1. Trees list out the contents of a directory (blobs and subtrees).
2. For each object, the mode, permissions, type, hash, and name is listed.
3. Tree objects must contain at least one blob or tree.
4. Trees can be nested to any depth.
5. Trees, like blobs, don't store names. The names are stored in parent trees.
6. Trees are named and stored in the objects/ directory by hashing their contents (the list of objects described above).

Commit

A commit is the final piece in our object puzzle, and it connects all of the other objects together, acting as the hub of our object graph. Just like with our other objects, we can use cat-file -p to get a pretty printed view of how Git stores commit objects.

$ git log --oneline --decorate
* f95b2fe (HEAD -> master) Another file in app dir
* ef34a15 Add readme

$ git cat-file -p f95b2fe
tree 0cae7dc167b255c0123c7c396fc48ce40fc35cfa
parent ef34a153025fffb8a498fff540f7c93963937291
author Chris Toomey <chris@ctoomey.com> 1441311544 -0400
committer Chris Toomey <chris@ctoomey.com> 1441311544 -0400

Another file in app dir

A commit is a file, just like our blob and tree objects, with a specific structure. That structure includes:

• The hash of the working tree - This is always a single tree, never more, never less. The tree can point to any number of subtrees, but for every version of our code there is one root working tree.
• The hash of the parent commit(s) - Git tracks the history by simply pointing at the previous commit. In the case of a merge, there can be multiple parent commits, or, in the case of the root commit, no parents.
• The author info and date.
• The commiter info and date.
• The full commit message.

This file is then passed through the SHA-1 hash function and saved alongside our other objects in the .git/objects directory.

It's worth noting that the commit object only contains a single reference to a working directory; Git doesn't store diffs. When diffing between two commits, it compares the working trees of the commits, computing the diff on demand.

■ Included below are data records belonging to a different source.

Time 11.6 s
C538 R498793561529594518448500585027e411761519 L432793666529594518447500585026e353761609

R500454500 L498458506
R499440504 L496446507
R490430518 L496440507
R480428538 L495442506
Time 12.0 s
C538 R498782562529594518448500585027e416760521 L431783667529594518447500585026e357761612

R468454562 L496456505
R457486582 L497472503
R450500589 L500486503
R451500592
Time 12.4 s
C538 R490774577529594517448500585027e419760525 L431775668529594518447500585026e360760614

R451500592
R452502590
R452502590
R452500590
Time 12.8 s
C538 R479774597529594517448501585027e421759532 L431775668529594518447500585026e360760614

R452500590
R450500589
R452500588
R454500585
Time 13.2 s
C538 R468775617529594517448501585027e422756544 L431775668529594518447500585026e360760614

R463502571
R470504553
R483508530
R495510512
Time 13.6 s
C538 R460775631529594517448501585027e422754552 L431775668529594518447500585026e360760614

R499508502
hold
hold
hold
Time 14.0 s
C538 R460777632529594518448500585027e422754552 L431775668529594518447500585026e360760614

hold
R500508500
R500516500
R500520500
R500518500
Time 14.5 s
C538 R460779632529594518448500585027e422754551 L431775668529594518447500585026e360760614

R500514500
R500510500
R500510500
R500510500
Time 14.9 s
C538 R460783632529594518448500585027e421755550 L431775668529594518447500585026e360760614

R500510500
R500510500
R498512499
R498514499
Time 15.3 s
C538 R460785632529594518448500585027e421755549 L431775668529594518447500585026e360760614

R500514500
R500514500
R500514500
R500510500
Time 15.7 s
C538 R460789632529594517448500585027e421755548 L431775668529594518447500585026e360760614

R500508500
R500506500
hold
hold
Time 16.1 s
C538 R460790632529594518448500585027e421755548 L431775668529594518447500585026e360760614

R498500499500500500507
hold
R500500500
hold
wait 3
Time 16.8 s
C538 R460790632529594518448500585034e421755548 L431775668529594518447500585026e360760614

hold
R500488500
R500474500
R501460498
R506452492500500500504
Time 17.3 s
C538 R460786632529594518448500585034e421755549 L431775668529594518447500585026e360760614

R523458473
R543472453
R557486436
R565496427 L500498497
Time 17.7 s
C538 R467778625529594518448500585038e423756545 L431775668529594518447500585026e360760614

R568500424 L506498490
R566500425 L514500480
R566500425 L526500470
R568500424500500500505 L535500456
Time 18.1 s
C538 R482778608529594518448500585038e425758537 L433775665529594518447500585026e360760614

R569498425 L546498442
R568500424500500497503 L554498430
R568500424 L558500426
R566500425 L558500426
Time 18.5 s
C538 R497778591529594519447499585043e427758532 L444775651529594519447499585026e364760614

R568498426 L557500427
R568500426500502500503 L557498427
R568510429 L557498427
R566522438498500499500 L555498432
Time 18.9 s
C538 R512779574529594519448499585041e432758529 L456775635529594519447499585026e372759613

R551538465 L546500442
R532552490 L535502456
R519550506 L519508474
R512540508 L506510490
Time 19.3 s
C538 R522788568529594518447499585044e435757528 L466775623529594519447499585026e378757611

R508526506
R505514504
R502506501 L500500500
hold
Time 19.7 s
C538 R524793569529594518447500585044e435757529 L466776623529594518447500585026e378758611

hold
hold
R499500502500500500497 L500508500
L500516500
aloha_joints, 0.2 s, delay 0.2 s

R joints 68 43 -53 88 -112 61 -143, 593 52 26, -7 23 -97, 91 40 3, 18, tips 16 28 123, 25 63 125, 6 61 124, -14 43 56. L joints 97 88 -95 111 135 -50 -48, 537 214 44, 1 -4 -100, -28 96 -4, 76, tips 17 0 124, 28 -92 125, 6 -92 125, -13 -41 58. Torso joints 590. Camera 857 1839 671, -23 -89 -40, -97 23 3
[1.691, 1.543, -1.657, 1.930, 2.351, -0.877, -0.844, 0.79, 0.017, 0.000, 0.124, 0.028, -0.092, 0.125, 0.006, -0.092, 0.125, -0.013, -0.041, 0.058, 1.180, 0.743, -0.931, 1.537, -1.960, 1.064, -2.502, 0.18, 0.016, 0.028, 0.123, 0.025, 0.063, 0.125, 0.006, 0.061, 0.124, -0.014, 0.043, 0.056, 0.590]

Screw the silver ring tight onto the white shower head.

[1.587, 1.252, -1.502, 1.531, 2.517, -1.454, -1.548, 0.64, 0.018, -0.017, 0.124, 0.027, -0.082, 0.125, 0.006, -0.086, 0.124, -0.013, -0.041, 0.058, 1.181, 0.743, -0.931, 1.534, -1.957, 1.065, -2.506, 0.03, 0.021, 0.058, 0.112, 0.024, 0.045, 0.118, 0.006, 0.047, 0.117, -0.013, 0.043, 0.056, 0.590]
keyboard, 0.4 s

Walking the Git Object Graph

Commits are the core of the Git object graph, and we'll explore this by walking this graph just a bit:

# using the "parent" commit hash from above
$ git cat-file -p ef34a153025fffb8a498fff540f7c93963937291
tree 7394b8cc9ca916312a79ce8078c34b49b1617718
author Chris Toomey <chris@ctoomey.com> 1441311368 -0400
committer Chris Toomey <chris@ctoomey.com> 1441311368 -0400

Add readme

Here we've walked the graph and viewed the parent commit, which we see is the root commit (as it has no parent), and now we go a step further to view the working tree of this parent commit:

$ git cat-file -p 7394b8cc9ca916312a79ce8078c34b49b1617718
100644 blob 3b18e512dba79e4c8300dd08aeb37f8e728b8dad    readme.md

Here we see the initial directory with the single script.rb file, and finally:

$ git cat-file -p 3b18e512dba79e4c8300dd08aeb37f8e728b8dad
hello world

Conclusion

And with that, we've covered the primary objects Git uses to store our code:

• Blobs - Contain the contents of a file.
• Trees - List the contents of a directory, connecting "blobs" with names and permissions to reference files and subdirectories.
• Commits - Store a reference to a specific version of the code (a single tree), the direct parentage (parent commit hash(es)), and other metadata.

We've also seen how we can walk through the history by following the hash references from commits, trees, and eventually to blobs. This wraps up the foundation of the object model, but in the next video we'll see how branches, remotes, and tags fit in, as well as how Git commands operate on these objects.